The Dragon Day theme this year is “Apocalypse.” Rival engineering students in the Phoenix Society also join in, with a challenge to the dragon when the parade passes the Engineering Quad.

The Dragon Day Parade begins at 1 p.m. next to Rand Hall on East Avenue, proceeding south to Campus Road, turning west and then north to pass through Ho Plaza and end on the Arts Quad. Due to continuing construction on Klarman Hall, one lane of East Avenue remains closed to traffic (see updates on road closings here).

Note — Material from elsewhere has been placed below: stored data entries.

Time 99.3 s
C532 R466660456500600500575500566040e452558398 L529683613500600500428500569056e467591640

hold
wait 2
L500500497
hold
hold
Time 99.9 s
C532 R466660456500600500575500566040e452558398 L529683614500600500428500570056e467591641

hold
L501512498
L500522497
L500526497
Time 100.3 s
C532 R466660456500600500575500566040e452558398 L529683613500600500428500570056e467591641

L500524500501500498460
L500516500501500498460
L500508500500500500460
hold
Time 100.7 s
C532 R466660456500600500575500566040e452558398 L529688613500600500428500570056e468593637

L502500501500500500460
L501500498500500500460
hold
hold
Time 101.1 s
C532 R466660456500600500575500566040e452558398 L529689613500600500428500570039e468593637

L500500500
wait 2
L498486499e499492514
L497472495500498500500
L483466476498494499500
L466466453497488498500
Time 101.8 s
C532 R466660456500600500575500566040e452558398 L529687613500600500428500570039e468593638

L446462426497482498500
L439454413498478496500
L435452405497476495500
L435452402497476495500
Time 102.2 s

There is limited room for spectators along parts of the route.

Dragon Day, originally called Architecture Day, was initiated in 1901 by then-student Willard Straight.

Folk heroes

The Cornell Folk Song Society presents Jay Ungar and Molly Mason in concert Friday, March 27, at 8 p.m. at the Community School of Music and Arts, 330 E. State St., Ithaca.

Known for their Grammy-winning “Ashokan Farewell” from the soundtrack of Ken Burns’ PBS series “The Civil War,” appearances on “A Prairie Home Companion” and the Ashokan fiddle and dance camps in New York’s Hudson Valley, the duo plays Appalachian, Celtic, Cajun and Klezmer fiddle tunes; swing, waltzes, country, folk and original songs.

Advance tickets are $15, at Ithaca Guitar Works, Autumn Leaves, Greenstar, Bound for Glory (Sunday, 8-11 p.m. in Anabel Taylor Hall) and at www.cornellfolksong.org/. $17 at the door. Students $5. Children age 12 and under free; $3 off for society members, seniors and teens. Information online or call 607-351-1845.